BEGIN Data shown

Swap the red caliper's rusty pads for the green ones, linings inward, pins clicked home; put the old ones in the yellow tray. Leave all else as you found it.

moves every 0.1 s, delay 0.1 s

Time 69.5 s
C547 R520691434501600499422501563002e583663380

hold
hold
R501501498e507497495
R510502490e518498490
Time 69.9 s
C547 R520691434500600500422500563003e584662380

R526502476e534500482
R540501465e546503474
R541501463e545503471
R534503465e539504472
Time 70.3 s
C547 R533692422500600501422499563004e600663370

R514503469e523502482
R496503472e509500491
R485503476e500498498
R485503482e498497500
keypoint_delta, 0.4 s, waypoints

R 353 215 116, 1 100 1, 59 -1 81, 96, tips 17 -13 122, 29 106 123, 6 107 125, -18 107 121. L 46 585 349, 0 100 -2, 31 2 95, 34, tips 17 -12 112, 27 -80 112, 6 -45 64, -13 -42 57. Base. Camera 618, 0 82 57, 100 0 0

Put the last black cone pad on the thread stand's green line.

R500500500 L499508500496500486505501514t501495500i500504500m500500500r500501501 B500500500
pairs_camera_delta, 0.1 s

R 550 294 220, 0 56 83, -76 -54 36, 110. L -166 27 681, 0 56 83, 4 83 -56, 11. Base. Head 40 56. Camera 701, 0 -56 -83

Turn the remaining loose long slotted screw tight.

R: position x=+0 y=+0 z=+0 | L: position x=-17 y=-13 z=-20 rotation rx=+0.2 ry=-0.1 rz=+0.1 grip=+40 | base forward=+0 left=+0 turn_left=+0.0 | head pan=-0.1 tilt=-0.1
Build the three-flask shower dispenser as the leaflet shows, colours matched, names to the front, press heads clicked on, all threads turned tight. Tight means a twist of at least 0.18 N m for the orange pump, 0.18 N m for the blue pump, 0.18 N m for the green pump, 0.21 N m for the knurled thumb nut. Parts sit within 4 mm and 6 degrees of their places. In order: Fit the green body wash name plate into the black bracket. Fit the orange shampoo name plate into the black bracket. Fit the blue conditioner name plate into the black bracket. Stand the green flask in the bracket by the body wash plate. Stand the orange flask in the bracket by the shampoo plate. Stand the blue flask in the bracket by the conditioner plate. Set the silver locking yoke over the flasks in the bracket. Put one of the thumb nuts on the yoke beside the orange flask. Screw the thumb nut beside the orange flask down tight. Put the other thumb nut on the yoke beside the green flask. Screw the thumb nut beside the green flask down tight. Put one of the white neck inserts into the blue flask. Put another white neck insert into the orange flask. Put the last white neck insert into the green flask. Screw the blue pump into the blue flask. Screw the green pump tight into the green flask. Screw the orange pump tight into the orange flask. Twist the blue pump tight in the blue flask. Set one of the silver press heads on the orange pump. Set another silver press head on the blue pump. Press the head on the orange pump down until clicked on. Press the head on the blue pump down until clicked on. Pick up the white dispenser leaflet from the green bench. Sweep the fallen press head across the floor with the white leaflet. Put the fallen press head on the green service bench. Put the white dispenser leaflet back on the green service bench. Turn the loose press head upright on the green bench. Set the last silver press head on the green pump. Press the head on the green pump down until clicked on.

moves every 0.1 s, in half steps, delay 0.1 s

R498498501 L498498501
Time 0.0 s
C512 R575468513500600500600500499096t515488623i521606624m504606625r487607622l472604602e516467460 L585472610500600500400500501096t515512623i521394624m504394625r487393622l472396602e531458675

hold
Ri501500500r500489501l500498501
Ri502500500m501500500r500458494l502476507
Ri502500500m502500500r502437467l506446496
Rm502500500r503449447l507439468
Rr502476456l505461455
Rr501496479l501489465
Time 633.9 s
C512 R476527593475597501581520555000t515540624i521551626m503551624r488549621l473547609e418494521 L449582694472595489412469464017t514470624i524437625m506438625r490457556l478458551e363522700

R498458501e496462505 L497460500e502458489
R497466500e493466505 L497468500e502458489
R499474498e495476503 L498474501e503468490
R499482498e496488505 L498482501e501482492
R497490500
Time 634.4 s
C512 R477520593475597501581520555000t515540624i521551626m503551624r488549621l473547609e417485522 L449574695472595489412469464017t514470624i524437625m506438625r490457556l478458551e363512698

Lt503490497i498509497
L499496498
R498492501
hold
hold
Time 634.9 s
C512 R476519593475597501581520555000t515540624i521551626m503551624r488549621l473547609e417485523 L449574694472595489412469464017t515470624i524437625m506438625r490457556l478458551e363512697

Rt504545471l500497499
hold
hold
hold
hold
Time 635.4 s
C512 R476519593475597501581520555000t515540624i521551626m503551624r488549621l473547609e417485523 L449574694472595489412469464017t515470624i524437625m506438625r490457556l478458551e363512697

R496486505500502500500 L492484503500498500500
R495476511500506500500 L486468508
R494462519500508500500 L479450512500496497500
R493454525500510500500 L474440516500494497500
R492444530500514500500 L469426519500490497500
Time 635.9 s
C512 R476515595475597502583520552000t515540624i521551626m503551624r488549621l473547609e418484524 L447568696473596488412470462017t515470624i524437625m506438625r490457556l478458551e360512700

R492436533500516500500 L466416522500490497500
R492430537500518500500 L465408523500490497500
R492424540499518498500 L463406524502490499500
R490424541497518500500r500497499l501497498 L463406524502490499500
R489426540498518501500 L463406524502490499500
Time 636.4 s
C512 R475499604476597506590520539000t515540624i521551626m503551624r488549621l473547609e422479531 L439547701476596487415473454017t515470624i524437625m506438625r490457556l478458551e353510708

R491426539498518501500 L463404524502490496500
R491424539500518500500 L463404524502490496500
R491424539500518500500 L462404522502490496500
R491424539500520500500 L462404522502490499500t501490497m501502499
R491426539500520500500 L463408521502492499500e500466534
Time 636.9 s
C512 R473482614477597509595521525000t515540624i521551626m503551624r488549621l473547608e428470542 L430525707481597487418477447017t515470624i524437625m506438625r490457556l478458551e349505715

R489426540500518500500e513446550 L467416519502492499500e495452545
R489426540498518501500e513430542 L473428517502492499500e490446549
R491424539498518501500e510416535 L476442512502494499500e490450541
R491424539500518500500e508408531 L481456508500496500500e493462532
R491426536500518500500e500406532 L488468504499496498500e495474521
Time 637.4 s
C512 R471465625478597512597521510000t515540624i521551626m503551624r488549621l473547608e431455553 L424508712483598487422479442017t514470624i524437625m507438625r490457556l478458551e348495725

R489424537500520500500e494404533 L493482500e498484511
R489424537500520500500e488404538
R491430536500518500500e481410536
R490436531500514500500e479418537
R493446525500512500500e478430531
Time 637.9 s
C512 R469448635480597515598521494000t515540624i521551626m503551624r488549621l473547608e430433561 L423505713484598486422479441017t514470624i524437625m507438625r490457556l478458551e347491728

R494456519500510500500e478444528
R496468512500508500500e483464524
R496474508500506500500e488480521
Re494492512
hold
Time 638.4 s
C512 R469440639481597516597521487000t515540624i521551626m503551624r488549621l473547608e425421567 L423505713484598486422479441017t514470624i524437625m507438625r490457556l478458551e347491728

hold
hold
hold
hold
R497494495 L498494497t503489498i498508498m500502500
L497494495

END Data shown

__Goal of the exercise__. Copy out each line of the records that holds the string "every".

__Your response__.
moves every 0.1 s, delay 0.1 s
moves every 0.1 s, in half steps, delay 0.1 s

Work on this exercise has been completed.